Grand music does not penetrate the ears of villagers; but if they hear 'The Breaking of the Willow,' or 'The Bright Flowers47,' they will roar with laughter. So it is that lofty words do not remain in the minds of the multitude, and that perfect words are not heard, because the vulgar words predominate. By two earthenware instruments the (music of) a bell will be confused, and the pleasure that it would afford cannot be obtained. At the present time the whole world is under a delusion, and though I wish to go in a certain direction, how can I succeed in doing so? Knowing that I cannot do so, if I were to try to force my way, that would be another delusion. Therefore my best course is to let my purpose go, and no more pursue it. If I do not pursue it, whom shall I have to share in my sorrow48?
If an ugly man49 have a son born to him at midnight, he hastens with a light to look at it. Very eagerly he does so, only afraid that it may be like himself.
1550. From a tree a hundred years old a portion shall be cut and fashioned into a sacrificial vase, with the bull figured on it, which is ornamented further with green and yellow, while the rest (of that portion) is cut away and thrown into a ditch. If now we compare the sacrificial vase with what was thrown into the ditch, there will be a difference between them as respects their beauty and ugliness; but they both agree in having lost the (proper) nature of the wood. So in respect of their practice of righteousness there is a difference between (the robber) Kih on the one hand, and Zang (Shan) or Shih (Zhiu) on the other; but they all agree in having lost (the proper qualities of) their nature.
Now there are five things which produce (in men) the loss of their (proper) nature.
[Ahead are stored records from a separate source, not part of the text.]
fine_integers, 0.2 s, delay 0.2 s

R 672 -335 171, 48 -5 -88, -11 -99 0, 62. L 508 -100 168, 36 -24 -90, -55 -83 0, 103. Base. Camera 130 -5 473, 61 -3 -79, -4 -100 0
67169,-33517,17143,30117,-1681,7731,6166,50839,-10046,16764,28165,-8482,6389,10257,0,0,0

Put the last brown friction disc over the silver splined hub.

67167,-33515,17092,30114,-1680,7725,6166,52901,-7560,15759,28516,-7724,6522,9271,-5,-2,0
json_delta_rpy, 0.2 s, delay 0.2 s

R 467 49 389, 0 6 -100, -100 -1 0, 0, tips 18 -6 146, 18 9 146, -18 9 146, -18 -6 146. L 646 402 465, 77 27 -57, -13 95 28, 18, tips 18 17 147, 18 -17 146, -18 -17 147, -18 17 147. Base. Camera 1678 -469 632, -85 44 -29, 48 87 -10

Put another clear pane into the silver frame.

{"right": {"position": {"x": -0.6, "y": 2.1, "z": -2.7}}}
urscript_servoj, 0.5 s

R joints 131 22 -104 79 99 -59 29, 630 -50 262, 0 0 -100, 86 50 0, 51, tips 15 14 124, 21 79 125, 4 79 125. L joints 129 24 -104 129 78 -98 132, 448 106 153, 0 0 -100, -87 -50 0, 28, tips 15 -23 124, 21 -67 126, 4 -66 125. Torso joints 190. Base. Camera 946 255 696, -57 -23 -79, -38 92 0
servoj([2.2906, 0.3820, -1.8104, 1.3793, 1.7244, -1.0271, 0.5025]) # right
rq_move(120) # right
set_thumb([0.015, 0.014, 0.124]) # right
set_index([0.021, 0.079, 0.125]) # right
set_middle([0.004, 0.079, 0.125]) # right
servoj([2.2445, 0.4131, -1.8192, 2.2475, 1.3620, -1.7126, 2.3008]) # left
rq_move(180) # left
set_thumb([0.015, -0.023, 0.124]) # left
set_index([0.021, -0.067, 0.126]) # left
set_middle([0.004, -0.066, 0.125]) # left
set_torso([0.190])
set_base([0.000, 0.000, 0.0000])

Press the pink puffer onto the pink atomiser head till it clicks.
The first is (their fondness for) the five colours which disorder the eye, and take from it its (proper) clearness of vision; the second is (their fondness for) the five notes (of music), which disorder the ear and take from it its (proper) power of hearing; the third is (their fondness for) the five odours which penetrate the nostrils, and produce a feeling of distress all over the forehead; the fourth is (their fondness for) the five flavours, which deaden the mouth, and pervert its sense of taste; the fifth is their preferences and dislikes, which unsettle the mind, and cause the nature to go flying about. These five things are all injurious to the life; and now Yang and Mo begin to stretch forward from their different standpoints, each thinking that he has hit on (the proper course for men).
But the courses they have hit on are not what I call the proper course. What they have hit on (only) leads to distress;—can they have hit on what is the right thing? If they have, we may say that the dove in a cage has found the right thing for it. Moreover, those preferences and dislikes, that (fondness for) music and colours, serve but to pile up fuel (in their breasts); while their caps of leather, the bonnet with kingfishers' plumes, the memorandum tablets which they carry, and their long girdles, serve but as restraints on their persons. Thus inwardly stuffed full as a hole for fuel, and outwardly fast bound with cords, when they look quietly round from out of their bondage, and think they have got all they could desire, they are no better than criminals whose arms are tied together, and their fingers subjected to the screw, or than tigers and leopards in sacks or cages, and yet thinking that they have got (all they could wish).